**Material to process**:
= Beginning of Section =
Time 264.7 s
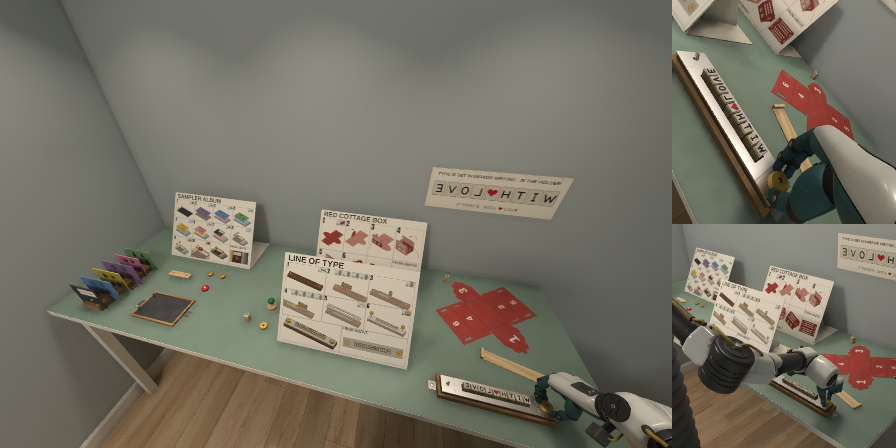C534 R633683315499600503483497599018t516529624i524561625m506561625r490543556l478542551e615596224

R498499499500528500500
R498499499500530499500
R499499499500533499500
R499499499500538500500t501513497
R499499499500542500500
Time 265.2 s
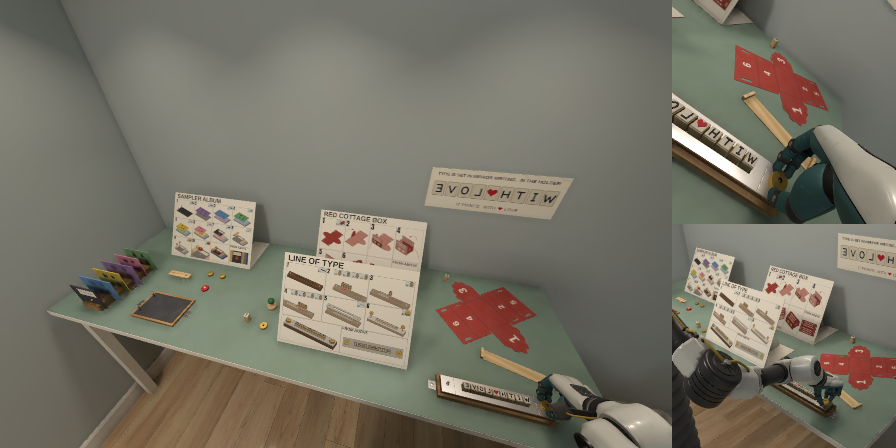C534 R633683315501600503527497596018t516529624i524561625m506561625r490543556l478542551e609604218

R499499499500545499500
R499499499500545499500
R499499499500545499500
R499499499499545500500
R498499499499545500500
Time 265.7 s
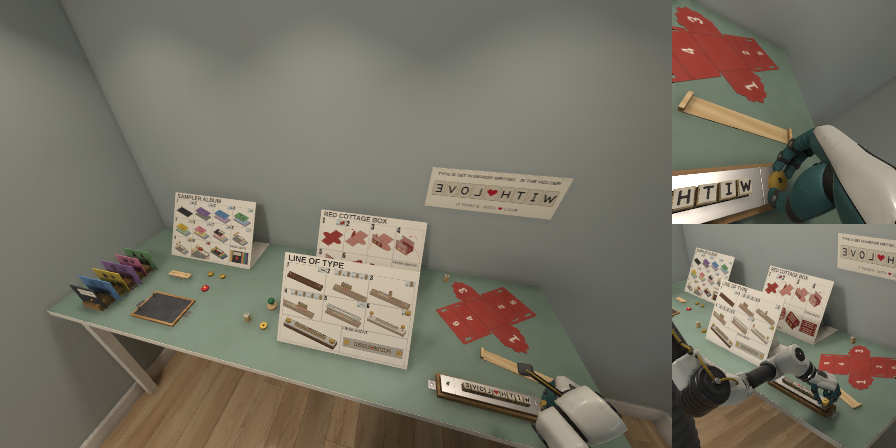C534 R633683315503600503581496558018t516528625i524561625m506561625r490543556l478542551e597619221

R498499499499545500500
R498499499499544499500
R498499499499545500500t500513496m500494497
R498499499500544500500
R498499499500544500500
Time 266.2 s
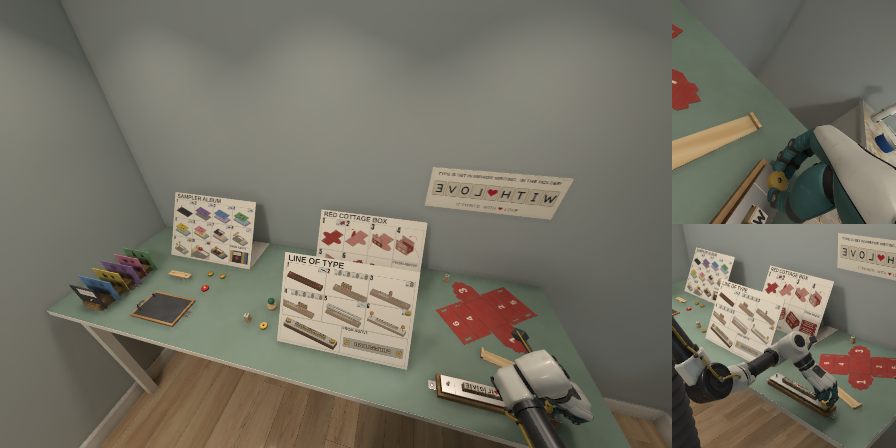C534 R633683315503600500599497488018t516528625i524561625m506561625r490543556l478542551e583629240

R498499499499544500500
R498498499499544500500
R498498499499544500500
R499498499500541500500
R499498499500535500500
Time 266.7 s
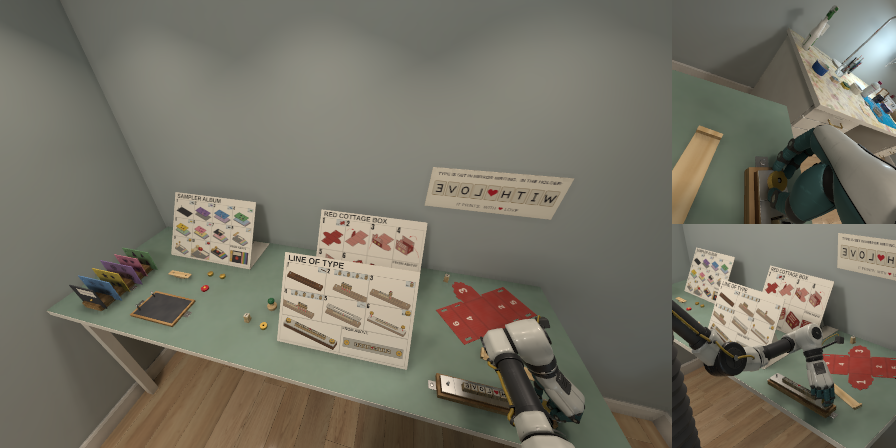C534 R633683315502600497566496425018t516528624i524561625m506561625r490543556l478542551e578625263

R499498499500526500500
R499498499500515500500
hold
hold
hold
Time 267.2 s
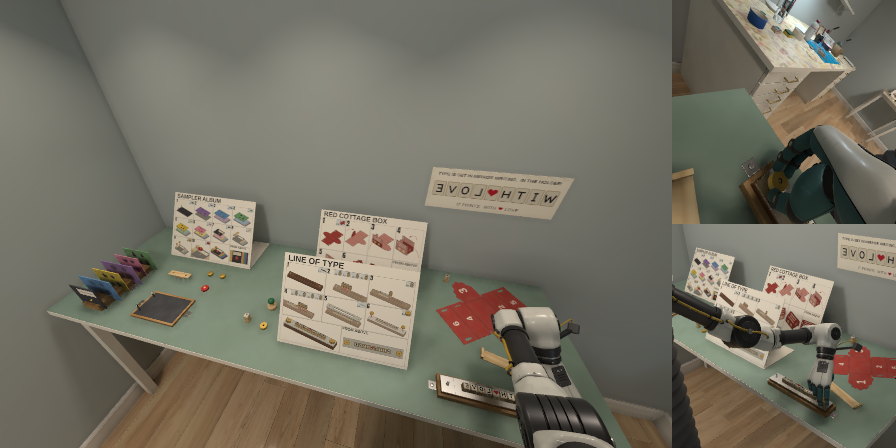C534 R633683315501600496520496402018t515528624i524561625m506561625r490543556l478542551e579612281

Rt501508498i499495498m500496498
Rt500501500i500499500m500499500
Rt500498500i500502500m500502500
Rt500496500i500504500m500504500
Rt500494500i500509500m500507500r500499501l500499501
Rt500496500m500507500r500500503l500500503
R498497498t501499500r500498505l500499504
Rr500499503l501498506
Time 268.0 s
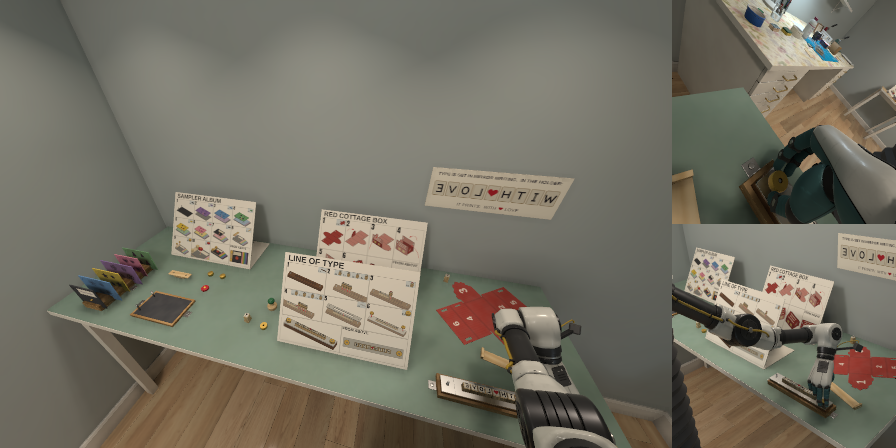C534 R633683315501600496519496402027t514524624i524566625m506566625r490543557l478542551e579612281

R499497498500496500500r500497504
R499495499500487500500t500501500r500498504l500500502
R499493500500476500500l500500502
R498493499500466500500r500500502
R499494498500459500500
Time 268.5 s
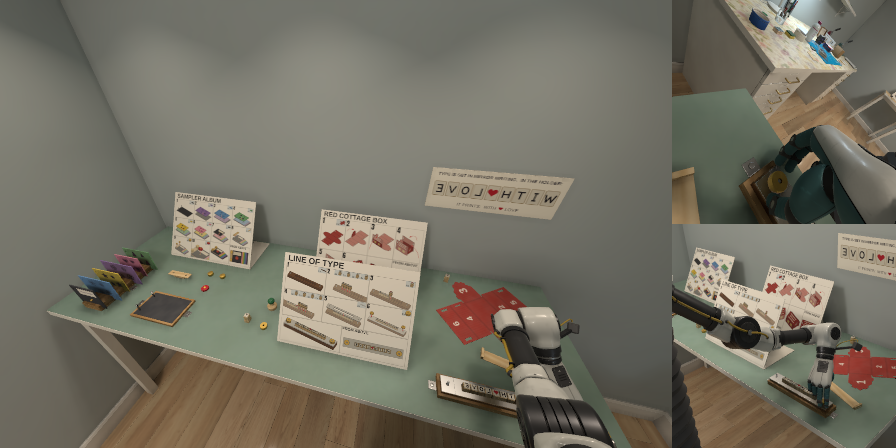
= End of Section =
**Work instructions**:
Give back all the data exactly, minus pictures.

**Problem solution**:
Time 264.7 s
C534 R633683315499600503483497599018t516529624i524561625m506561625r490543556l478542551e615596224

R498499499500528500500
R498499499500530499500
R499499499500533499500
R499499499500538500500t501513497
R499499499500542500500
Time 265.2 s
C534 R633683315501600503527497596018t516529624i524561625m506561625r490543556l478542551e609604218

R499499499500545499500
R499499499500545499500
R499499499500545499500
R499499499499545500500
R498499499499545500500
Time 265.7 s
C534 R633683315503600503581496558018t516528625i524561625m506561625r490543556l478542551e597619221

R498499499499545500500
R498499499499544499500
R498499499499545500500t500513496m500494497
R498499499500544500500
R498499499500544500500
Time 266.2 s
C534 R633683315503600500599497488018t516528625i524561625m506561625r490543556l478542551e583629240

R498499499499544500500
R498498499499544500500
R498498499499544500500
R499498499500541500500
R499498499500535500500
Time 266.7 s
C534 R633683315502600497566496425018t516528624i524561625m506561625r490543556l478542551e578625263

R499498499500526500500
R499498499500515500500
hold
hold
hold
Time 267.2 s
C534 R633683315501600496520496402018t515528624i524561625m506561625r490543556l478542551e579612281

Rt501508498i499495498m500496498
Rt500501500i500499500m500499500
Rt500498500i500502500m500502500
Rt500496500i500504500m500504500
Rt500494500i500509500m500507500r500499501l500499501
Rt500496500m500507500r500500503l500500503
R498497498t501499500r500498505l500499504
Rr500499503l501498506
Time 268.0 s
C534 R633683315501600496519496402027t514524624i524566625m506566625r490543557l478542551e579612281

R499497498500496500500r500497504
R499495499500487500500t500501500r500498504l500500502
R499493500500476500500l500500502
R498493499500466500500r500500502
R499494498500459500500
Time 268.5 s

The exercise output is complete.